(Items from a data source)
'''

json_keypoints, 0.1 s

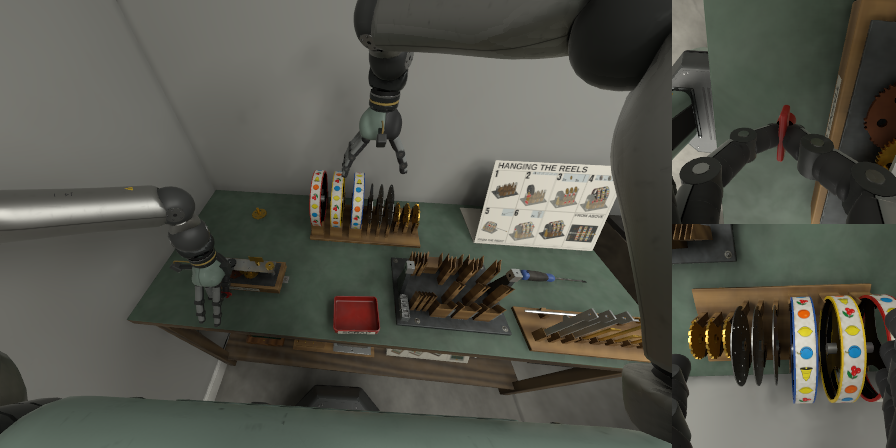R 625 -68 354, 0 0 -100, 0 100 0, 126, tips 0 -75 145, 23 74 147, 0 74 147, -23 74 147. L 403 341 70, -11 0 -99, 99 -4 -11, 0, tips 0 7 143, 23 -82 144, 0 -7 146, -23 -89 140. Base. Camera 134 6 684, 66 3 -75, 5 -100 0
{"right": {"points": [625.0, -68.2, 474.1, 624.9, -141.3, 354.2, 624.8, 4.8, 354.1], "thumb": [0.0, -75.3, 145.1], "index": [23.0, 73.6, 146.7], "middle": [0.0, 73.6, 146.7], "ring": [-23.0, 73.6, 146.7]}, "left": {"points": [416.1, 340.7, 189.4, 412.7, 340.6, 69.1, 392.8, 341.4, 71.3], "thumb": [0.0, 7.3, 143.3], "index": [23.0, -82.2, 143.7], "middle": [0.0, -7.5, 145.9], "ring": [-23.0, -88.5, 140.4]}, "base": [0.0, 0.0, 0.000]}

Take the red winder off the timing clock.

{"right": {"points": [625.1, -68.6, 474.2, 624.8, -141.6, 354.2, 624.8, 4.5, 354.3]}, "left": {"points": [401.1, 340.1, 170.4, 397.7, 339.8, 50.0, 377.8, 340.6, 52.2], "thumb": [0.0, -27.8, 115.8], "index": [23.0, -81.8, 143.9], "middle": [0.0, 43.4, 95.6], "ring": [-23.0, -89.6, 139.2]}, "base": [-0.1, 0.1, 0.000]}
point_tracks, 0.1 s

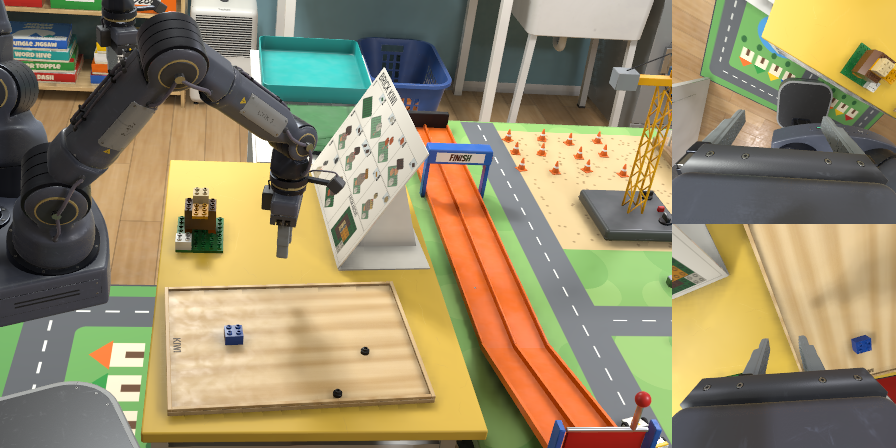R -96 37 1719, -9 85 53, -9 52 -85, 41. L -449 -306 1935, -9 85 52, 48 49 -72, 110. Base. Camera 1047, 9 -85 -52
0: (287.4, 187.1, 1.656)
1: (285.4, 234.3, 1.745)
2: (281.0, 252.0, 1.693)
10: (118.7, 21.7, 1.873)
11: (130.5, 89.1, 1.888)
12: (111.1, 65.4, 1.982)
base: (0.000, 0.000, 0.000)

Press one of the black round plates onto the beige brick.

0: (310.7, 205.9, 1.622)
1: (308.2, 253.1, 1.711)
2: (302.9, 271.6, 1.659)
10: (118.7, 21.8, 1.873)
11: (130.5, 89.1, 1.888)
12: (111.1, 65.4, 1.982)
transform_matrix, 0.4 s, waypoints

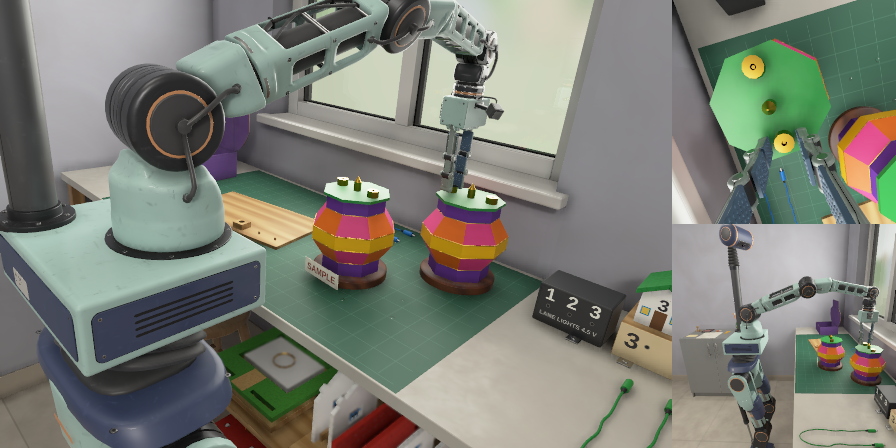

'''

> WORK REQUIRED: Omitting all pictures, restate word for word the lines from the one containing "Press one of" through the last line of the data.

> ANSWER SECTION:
Press one of the black round plates onto the beige brick.

0: (310.7, 205.9, 1.622)
1: (308.2, 253.1, 1.711)
2: (302.9, 271.6, 1.659)
10: (118.7, 21.8, 1.873)
11: (130.5, 89.1, 1.888)
12: (111.1, 65.4, 1.982)
transform_matrix, 0.4 s, waypoints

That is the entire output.